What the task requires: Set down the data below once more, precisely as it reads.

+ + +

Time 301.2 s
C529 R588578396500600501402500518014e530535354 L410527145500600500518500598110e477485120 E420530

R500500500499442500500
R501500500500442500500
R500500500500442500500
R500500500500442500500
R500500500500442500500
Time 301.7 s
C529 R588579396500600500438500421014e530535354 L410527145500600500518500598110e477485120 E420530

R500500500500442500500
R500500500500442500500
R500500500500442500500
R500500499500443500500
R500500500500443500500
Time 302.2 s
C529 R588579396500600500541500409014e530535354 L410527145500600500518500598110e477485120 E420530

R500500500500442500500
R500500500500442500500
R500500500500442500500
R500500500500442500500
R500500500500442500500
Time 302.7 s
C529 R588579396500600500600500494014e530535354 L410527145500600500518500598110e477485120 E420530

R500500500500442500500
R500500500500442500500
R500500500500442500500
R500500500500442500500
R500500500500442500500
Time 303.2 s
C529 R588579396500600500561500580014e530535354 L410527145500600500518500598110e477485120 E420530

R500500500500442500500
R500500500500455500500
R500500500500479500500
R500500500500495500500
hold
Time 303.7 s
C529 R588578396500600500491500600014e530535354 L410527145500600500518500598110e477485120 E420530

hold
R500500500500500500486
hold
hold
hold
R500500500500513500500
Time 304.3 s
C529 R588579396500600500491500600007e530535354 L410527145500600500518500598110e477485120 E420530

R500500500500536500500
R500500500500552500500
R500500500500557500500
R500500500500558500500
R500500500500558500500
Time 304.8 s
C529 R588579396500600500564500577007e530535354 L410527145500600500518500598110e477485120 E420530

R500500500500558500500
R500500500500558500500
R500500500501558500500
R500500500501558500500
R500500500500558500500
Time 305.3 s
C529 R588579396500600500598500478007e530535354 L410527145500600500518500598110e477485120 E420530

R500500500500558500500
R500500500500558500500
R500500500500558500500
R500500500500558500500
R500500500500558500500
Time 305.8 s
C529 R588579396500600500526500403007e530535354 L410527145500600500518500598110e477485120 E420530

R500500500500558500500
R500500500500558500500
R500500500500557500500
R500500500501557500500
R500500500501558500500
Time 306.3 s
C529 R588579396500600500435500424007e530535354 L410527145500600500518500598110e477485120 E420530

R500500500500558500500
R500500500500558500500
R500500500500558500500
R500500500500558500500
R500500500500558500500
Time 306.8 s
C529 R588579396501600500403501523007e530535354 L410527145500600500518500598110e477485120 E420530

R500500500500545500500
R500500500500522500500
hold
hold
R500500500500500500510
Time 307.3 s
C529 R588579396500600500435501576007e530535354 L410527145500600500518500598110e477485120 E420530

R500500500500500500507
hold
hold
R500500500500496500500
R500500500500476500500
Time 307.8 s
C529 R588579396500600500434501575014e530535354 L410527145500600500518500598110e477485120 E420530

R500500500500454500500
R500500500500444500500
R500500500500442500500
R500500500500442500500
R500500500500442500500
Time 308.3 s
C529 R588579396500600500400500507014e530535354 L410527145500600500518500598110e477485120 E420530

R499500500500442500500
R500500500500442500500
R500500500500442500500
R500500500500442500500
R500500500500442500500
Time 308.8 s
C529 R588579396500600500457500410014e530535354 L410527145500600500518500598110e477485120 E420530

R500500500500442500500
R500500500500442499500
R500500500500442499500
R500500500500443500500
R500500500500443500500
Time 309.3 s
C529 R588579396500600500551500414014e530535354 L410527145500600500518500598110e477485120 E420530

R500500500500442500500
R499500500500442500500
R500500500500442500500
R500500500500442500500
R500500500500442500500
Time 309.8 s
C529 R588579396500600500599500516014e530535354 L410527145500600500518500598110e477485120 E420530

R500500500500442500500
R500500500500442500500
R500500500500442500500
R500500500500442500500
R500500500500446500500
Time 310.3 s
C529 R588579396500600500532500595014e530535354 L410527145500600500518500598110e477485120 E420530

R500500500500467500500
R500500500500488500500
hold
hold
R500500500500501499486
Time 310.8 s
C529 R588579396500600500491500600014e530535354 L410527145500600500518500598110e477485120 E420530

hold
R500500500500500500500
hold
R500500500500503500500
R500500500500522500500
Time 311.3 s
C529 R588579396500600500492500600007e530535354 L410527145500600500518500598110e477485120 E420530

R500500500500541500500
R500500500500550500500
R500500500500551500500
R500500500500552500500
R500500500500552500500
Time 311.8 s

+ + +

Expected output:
Time 301.2 s
C529 R588578396500600501402500518014e530535354 L410527145500600500518500598110e477485120 E420530

R500500500499442500500
R501500500500442500500
R500500500500442500500
R500500500500442500500
R500500500500442500500
Time 301.7 s
C529 R588579396500600500438500421014e530535354 L410527145500600500518500598110e477485120 E420530

R500500500500442500500
R500500500500442500500
R500500500500442500500
R500500499500443500500
R500500500500443500500
Time 302.2 s
C529 R588579396500600500541500409014e530535354 L410527145500600500518500598110e477485120 E420530

R500500500500442500500
R500500500500442500500
R500500500500442500500
R500500500500442500500
R500500500500442500500
Time 302.7 s
C529 R588579396500600500600500494014e530535354 L410527145500600500518500598110e477485120 E420530

R500500500500442500500
R500500500500442500500
R500500500500442500500
R500500500500442500500
R500500500500442500500
Time 303.2 s
C529 R588579396500600500561500580014e530535354 L410527145500600500518500598110e477485120 E420530

R500500500500442500500
R500500500500455500500
R500500500500479500500
R500500500500495500500
hold
Time 303.7 s
C529 R588578396500600500491500600014e530535354 L410527145500600500518500598110e477485120 E420530

hold
R500500500500500500486
hold
hold
hold
R500500500500513500500
Time 304.3 s
C529 R588579396500600500491500600007e530535354 L410527145500600500518500598110e477485120 E420530

R500500500500536500500
R500500500500552500500
R500500500500557500500
R500500500500558500500
R500500500500558500500
Time 304.8 s
C529 R588579396500600500564500577007e530535354 L410527145500600500518500598110e477485120 E420530

R500500500500558500500
R500500500500558500500
R500500500501558500500
R500500500501558500500
R500500500500558500500
Time 305.3 s
C529 R588579396500600500598500478007e530535354 L410527145500600500518500598110e477485120 E420530

R500500500500558500500
R500500500500558500500
R500500500500558500500
R500500500500558500500
R500500500500558500500
Time 305.8 s
C529 R588579396500600500526500403007e530535354 L410527145500600500518500598110e477485120 E420530

R500500500500558500500
R500500500500558500500
R500500500500557500500
R500500500501557500500
R500500500501558500500
Time 306.3 s
C529 R588579396500600500435500424007e530535354 L410527145500600500518500598110e477485120 E420530

R500500500500558500500
R500500500500558500500
R500500500500558500500
R500500500500558500500
R500500500500558500500
Time 306.8 s
C529 R588579396501600500403501523007e530535354 L410527145500600500518500598110e477485120 E420530

R500500500500545500500
R500500500500522500500
hold
hold
R500500500500500500510
Time 307.3 s
C529 R588579396500600500435501576007e530535354 L410527145500600500518500598110e477485120 E420530

R500500500500500500507
hold
hold
R500500500500496500500
R500500500500476500500
Time 307.8 s
C529 R588579396500600500434501575014e530535354 L410527145500600500518500598110e477485120 E420530

R500500500500454500500
R500500500500444500500
R500500500500442500500
R500500500500442500500
R500500500500442500500
Time 308.3 s
C529 R588579396500600500400500507014e530535354 L410527145500600500518500598110e477485120 E420530

R499500500500442500500
R500500500500442500500
R500500500500442500500
R500500500500442500500
R500500500500442500500
Time 308.8 s
C529 R588579396500600500457500410014e530535354 L410527145500600500518500598110e477485120 E420530

R500500500500442500500
R500500500500442499500
R500500500500442499500
R500500500500443500500
R500500500500443500500
Time 309.3 s
C529 R588579396500600500551500414014e530535354 L410527145500600500518500598110e477485120 E420530

R500500500500442500500
R499500500500442500500
R500500500500442500500
R500500500500442500500
R500500500500442500500
Time 309.8 s
C529 R588579396500600500599500516014e530535354 L410527145500600500518500598110e477485120 E420530

R500500500500442500500
R500500500500442500500
R500500500500442500500
R500500500500442500500
R500500500500446500500
Time 310.3 s
C529 R588579396500600500532500595014e530535354 L410527145500600500518500598110e477485120 E420530

R500500500500467500500
R500500500500488500500
hold
hold
R500500500500501499486
Time 310.8 s
C529 R588579396500600500491500600014e530535354 L410527145500600500518500598110e477485120 E420530

hold
R500500500500500500500
hold
R500500500500503500500
R500500500500522500500
Time 311.3 s
C529 R588579396500600500492500600007e530535354 L410527145500600500518500598110e477485120 E420530

R500500500500541500500
R500500500500550500500
R500500500500551500500
R500500500500552500500
R500500500500552500500
Time 311.8 s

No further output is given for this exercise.